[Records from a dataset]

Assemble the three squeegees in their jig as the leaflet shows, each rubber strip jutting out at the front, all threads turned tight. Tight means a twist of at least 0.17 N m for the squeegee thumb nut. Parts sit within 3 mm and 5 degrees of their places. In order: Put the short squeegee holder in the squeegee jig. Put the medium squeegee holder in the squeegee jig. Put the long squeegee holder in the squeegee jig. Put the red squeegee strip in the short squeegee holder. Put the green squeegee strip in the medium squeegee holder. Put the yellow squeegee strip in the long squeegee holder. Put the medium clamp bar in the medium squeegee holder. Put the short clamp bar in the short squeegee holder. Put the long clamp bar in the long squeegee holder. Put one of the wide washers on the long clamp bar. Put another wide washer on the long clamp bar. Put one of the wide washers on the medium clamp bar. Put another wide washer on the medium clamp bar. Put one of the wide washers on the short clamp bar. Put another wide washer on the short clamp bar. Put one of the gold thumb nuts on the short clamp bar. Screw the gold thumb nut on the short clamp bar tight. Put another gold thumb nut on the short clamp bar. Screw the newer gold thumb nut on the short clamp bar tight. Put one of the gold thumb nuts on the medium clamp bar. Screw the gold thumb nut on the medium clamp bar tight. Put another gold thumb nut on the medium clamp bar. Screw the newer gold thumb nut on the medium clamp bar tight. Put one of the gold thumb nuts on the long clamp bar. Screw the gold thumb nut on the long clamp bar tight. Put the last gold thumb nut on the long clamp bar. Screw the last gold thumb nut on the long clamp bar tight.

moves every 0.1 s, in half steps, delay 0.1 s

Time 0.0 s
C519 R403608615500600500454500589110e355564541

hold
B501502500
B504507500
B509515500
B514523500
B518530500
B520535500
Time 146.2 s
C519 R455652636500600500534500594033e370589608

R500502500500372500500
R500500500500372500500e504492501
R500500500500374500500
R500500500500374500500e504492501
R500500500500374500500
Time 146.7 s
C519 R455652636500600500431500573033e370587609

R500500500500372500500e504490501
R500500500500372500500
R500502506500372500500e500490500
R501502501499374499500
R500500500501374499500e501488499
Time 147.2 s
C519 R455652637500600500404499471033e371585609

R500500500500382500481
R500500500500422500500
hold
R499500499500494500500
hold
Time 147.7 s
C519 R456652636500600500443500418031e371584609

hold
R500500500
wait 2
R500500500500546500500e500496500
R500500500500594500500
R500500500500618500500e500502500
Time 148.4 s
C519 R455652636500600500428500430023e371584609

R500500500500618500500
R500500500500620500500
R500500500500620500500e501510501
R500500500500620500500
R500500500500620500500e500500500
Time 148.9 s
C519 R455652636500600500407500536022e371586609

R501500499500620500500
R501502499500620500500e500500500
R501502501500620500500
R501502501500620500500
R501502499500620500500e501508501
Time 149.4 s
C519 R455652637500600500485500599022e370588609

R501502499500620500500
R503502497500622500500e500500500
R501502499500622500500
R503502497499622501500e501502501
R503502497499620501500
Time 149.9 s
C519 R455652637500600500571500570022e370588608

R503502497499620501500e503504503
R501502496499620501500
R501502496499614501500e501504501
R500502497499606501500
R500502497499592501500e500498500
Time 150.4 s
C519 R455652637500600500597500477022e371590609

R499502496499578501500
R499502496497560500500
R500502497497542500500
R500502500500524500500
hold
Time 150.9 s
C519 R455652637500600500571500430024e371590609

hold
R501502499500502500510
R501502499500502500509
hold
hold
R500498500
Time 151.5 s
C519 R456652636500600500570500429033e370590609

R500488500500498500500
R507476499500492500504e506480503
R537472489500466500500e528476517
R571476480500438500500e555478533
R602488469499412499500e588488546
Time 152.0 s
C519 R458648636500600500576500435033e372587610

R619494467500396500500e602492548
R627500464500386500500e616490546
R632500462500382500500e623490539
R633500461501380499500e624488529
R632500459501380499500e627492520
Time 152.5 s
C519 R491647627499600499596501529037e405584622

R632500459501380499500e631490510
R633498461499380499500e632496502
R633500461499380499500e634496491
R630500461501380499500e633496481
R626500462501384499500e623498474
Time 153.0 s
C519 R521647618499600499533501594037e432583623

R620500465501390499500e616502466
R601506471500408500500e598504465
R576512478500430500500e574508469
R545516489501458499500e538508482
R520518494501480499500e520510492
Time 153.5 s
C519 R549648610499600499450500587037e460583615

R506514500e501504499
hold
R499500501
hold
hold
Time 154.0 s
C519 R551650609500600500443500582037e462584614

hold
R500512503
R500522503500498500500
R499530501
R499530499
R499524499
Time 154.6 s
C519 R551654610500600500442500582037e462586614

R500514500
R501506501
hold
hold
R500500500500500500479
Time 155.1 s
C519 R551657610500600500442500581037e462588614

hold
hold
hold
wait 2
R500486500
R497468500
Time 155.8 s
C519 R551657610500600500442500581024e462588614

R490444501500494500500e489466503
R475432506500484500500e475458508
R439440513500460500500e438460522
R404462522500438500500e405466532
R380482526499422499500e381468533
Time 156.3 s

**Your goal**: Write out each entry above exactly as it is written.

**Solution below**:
Assemble the three squeegees in their jig as the leaflet shows, each rubber strip jutting out at the front, all threads turned tight. Tight means a twist of at least 0.17 N m for the squeegee thumb nut. Parts sit within 3 mm and 5 degrees of their places. In order: Put the short squeegee holder in the squeegee jig. Put the medium squeegee holder in the squeegee jig. Put the long squeegee holder in the squeegee jig. Put the red squeegee strip in the short squeegee holder. Put the green squeegee strip in the medium squeegee holder. Put the yellow squeegee strip in the long squeegee holder. Put the medium clamp bar in the medium squeegee holder. Put the short clamp bar in the short squeegee holder. Put the long clamp bar in the long squeegee holder. Put one of the wide washers on the long clamp bar. Put another wide washer on the long clamp bar. Put one of the wide washers on the medium clamp bar. Put another wide washer on the medium clamp bar. Put one of the wide washers on the short clamp bar. Put another wide washer on the short clamp bar. Put one of the gold thumb nuts on the short clamp bar. Screw the gold thumb nut on the short clamp bar tight. Put another gold thumb nut on the short clamp bar. Screw the newer gold thumb nut on the short clamp bar tight. Put one of the gold thumb nuts on the medium clamp bar. Screw the gold thumb nut on the medium clamp bar tight. Put another gold thumb nut on the medium clamp bar. Screw the newer gold thumb nut on the medium clamp bar tight. Put one of the gold thumb nuts on the long clamp bar. Screw the gold thumb nut on the long clamp bar tight. Put the last gold thumb nut on the long clamp bar. Screw the last gold thumb nut on the long clamp bar tight.

moves every 0.1 s, in half steps, delay 0.1 s

Time 0.0 s
C519 R403608615500600500454500589110e355564541

hold
B501502500
B504507500
B509515500
B514523500
B518530500
B520535500
Time 146.2 s
C519 R455652636500600500534500594033e370589608

R500502500500372500500
R500500500500372500500e504492501
R500500500500374500500
R500500500500374500500e504492501
R500500500500374500500
Time 146.7 s
C519 R455652636500600500431500573033e370587609

R500500500500372500500e504490501
R500500500500372500500
R500502506500372500500e500490500
R501502501499374499500
R500500500501374499500e501488499
Time 147.2 s
C519 R455652637500600500404499471033e371585609

R500500500500382500481
R500500500500422500500
hold
R499500499500494500500
hold
Time 147.7 s
C519 R456652636500600500443500418031e371584609

hold
R500500500
wait 2
R500500500500546500500e500496500
R500500500500594500500
R500500500500618500500e500502500
Time 148.4 s
C519 R455652636500600500428500430023e371584609

R500500500500618500500
R500500500500620500500
R500500500500620500500e501510501
R500500500500620500500
R500500500500620500500e500500500
Time 148.9 s
C519 R455652636500600500407500536022e371586609

R501500499500620500500
R501502499500620500500e500500500
R501502501500620500500
R501502501500620500500
R501502499500620500500e501508501
Time 149.4 s
C519 R455652637500600500485500599022e370588609

R501502499500620500500
R503502497500622500500e500500500
R501502499500622500500
R503502497499622501500e501502501
R503502497499620501500
Time 149.9 s
C519 R455652637500600500571500570022e370588608

R503502497499620501500e503504503
R501502496499620501500
R501502496499614501500e501504501
R500502497499606501500
R500502497499592501500e500498500
Time 150.4 s
C519 R455652637500600500597500477022e371590609

R499502496499578501500
R499502496497560500500
R500502497497542500500
R500502500500524500500
hold
Time 150.9 s
C519 R455652637500600500571500430024e371590609

hold
R501502499500502500510
R501502499500502500509
hold
hold
R500498500
Time 151.5 s
C519 R456652636500600500570500429033e370590609

R500488500500498500500
R507476499500492500504e506480503
R537472489500466500500e528476517
R571476480500438500500e555478533
R602488469499412499500e588488546
Time 152.0 s
C519 R458648636500600500576500435033e372587610

R619494467500396500500e602492548
R627500464500386500500e616490546
R632500462500382500500e623490539
R633500461501380499500e624488529
R632500459501380499500e627492520
Time 152.5 s
C519 R491647627499600499596501529037e405584622

R632500459501380499500e631490510
R633498461499380499500e632496502
R633500461499380499500e634496491
R630500461501380499500e633496481
R626500462501384499500e623498474
Time 153.0 s
C519 R521647618499600499533501594037e432583623

R620500465501390499500e616502466
R601506471500408500500e598504465
R576512478500430500500e574508469
R545516489501458499500e538508482
R520518494501480499500e520510492
Time 153.5 s
C519 R549648610499600499450500587037e460583615

R506514500e501504499
hold
R499500501
hold
hold
Time 154.0 s
C519 R551650609500600500443500582037e462584614

hold
R500512503
R500522503500498500500
R499530501
R499530499
R499524499
Time 154.6 s
C519 R551654610500600500442500582037e462586614

R500514500
R501506501
hold
hold
R500500500500500500479
Time 155.1 s
C519 R551657610500600500442500581037e462588614

hold
hold
hold
wait 2
R500486500
R497468500
Time 155.8 s
C519 R551657610500600500442500581024e462588614

R490444501500494500500e489466503
R475432506500484500500e475458508
R439440513500460500500e438460522
R404462522500438500500e405466532
R380482526499422499500e381468533
Time 156.3 s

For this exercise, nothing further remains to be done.